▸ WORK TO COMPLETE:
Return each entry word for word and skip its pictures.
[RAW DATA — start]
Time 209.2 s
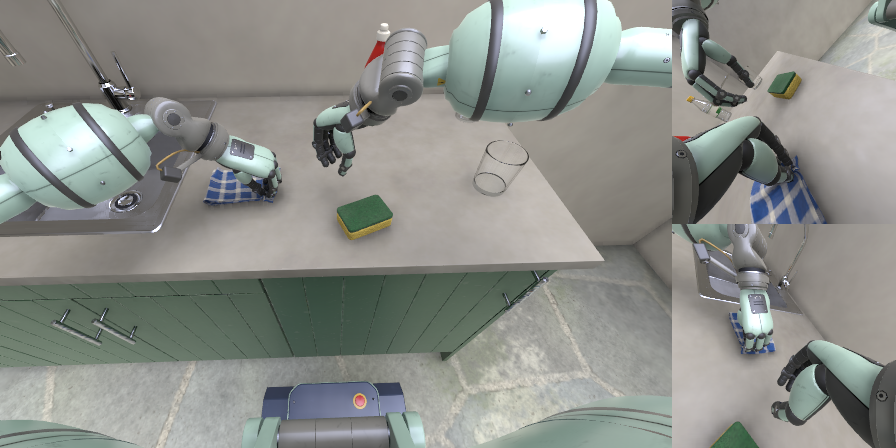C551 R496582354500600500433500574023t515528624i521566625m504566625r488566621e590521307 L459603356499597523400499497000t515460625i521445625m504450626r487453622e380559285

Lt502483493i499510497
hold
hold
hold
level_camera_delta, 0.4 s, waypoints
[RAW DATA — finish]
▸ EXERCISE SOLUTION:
Time 209.2 s
C551 R496582354500600500433500574023t515528624i521566625m504566625r488566621e590521307 L459603356499597523400499497000t515460625i521445625m504450626r487453622e380559285

Lt502483493i499510497
hold
hold
hold
level_camera_delta, 0.4 s, waypoints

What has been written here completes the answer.